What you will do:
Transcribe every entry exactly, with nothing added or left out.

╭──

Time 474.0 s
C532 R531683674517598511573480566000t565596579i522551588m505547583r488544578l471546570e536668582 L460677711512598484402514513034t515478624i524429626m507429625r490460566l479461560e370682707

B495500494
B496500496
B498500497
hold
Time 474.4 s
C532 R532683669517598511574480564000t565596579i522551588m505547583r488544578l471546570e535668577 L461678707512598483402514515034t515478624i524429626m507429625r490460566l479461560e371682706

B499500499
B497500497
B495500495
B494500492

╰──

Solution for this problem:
Time 474.0 s
C532 R531683674517598511573480566000t565596579i522551588m505547583r488544578l471546570e536668582 L460677711512598484402514513034t515478624i524429626m507429625r490460566l479461560e370682707

B495500494
B496500496
B498500497
hold
Time 474.4 s
C532 R532683669517598511574480564000t565596579i522551588m505547583r488544578l471546570e535668577 L461678707512598483402514515034t515478624i524429626m507429625r490460566l479461560e371682706

B499500499
B497500497
B495500495
B494500492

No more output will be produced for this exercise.